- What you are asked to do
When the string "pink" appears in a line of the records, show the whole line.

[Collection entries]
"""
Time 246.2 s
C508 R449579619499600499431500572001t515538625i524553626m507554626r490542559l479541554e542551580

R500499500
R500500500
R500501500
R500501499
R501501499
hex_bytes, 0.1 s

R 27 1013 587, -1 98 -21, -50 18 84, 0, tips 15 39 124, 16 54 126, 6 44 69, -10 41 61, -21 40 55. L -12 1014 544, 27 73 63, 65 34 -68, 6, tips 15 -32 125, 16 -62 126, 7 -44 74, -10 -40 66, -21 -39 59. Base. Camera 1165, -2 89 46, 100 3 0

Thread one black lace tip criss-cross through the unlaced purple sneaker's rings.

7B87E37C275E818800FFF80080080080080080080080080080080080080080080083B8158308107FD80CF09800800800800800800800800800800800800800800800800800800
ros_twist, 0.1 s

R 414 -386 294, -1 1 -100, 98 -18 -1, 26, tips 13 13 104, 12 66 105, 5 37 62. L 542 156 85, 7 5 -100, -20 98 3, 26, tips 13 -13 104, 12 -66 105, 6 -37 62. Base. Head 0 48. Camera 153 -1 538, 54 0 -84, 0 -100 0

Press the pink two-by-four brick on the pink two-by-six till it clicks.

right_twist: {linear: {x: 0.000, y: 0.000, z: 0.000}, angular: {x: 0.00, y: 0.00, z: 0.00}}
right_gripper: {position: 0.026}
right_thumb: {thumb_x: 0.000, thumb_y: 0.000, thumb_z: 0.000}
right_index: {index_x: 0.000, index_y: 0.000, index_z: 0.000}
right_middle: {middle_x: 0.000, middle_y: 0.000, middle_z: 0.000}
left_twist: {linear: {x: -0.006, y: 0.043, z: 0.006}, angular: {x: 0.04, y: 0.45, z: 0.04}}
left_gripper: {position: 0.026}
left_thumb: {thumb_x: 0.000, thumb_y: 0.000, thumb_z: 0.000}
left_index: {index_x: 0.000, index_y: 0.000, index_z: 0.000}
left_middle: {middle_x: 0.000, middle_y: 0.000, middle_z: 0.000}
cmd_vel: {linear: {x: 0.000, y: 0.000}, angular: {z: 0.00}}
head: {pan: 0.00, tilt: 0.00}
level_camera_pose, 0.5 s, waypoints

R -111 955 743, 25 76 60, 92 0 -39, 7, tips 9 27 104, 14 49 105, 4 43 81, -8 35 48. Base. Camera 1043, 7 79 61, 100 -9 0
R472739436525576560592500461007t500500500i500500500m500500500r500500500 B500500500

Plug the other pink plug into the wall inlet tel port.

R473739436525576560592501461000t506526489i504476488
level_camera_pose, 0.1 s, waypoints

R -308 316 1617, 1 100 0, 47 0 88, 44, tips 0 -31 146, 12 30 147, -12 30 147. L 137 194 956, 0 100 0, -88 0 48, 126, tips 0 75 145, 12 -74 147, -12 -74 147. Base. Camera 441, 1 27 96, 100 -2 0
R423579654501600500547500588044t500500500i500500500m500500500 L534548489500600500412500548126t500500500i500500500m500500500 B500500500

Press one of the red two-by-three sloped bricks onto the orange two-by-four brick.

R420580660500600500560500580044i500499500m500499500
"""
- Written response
Press the pink two-by-four brick on the pink two-by-six till it clicks.
Plug the other pink plug into the wall inlet tel port.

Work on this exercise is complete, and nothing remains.